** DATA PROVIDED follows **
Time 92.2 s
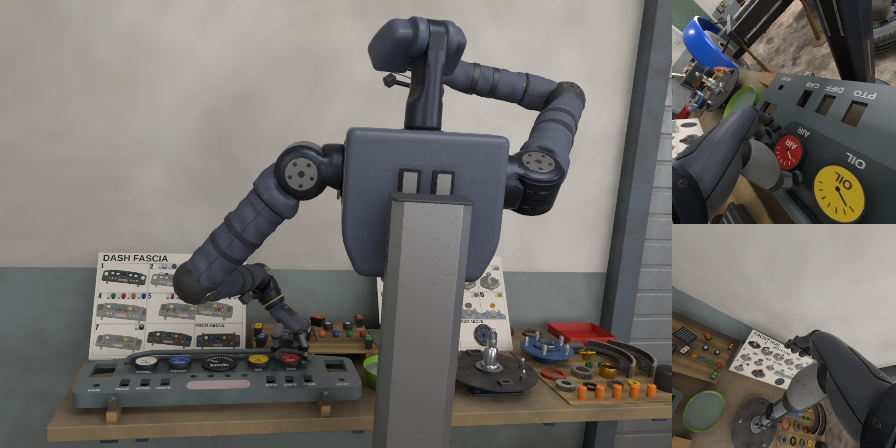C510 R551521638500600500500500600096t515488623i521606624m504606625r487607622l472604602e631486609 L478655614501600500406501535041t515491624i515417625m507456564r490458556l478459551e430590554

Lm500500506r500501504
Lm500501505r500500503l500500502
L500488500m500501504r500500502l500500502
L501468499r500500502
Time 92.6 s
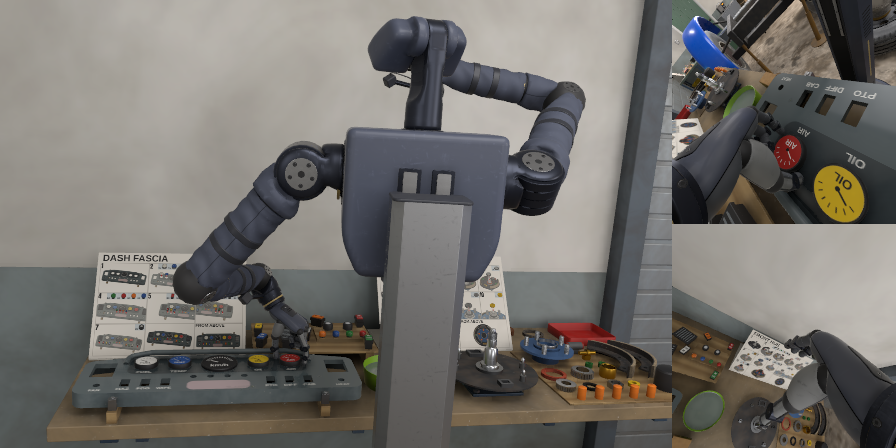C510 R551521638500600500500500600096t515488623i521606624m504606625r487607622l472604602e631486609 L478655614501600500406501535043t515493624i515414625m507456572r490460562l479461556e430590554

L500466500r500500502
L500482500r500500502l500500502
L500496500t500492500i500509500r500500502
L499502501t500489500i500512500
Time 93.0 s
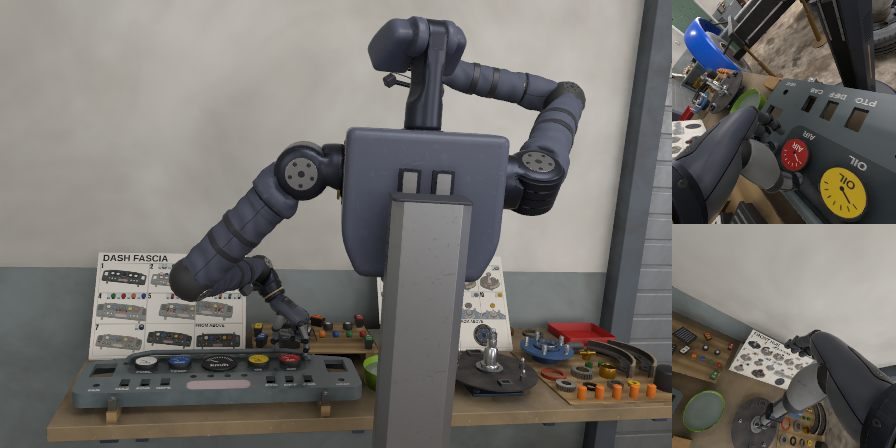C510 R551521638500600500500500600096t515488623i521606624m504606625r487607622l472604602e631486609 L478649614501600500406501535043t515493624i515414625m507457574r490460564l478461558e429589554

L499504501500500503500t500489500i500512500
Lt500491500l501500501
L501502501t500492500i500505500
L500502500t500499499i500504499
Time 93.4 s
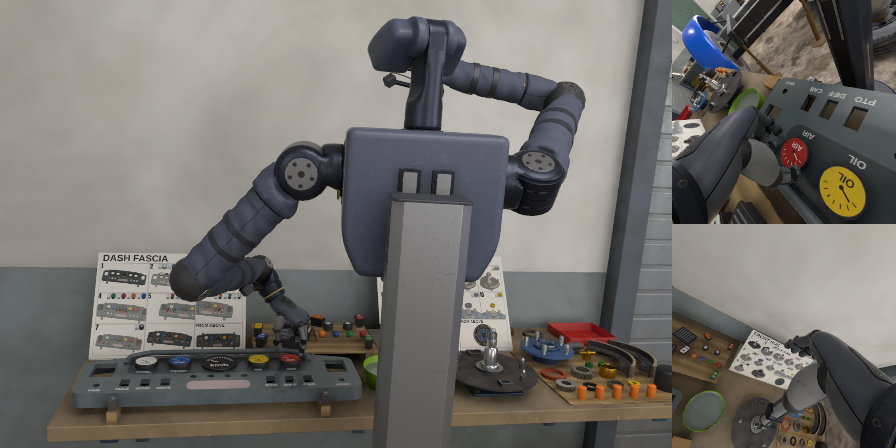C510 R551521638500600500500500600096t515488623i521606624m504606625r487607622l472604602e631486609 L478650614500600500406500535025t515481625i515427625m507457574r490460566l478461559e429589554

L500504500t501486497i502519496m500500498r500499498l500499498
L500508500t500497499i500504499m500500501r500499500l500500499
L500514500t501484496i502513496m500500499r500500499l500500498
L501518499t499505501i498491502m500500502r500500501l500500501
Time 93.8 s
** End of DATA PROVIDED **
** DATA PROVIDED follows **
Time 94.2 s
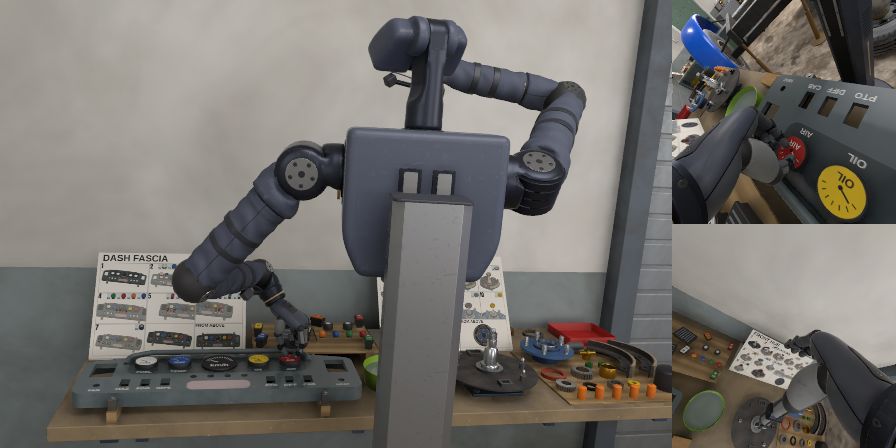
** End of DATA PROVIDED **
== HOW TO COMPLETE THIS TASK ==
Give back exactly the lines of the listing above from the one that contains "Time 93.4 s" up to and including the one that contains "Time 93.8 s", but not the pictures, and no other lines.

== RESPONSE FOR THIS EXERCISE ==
Time 93.4 s
C510 R551521638500600500500500600096t515488623i521606624m504606625r487607622l472604602e631486609 L478650614500600500406500535025t515481625i515427625m507457574r490460566l478461559e429589554

L500504500t501486497i502519496m500500498r500499498l500499498
L500508500t500497499i500504499m500500501r500499500l500500499
L500514500t501484496i502513496m500500499r500500499l500500498
L501518499t499505501i498491502m500500502r500500501l500500501
Time 93.8 s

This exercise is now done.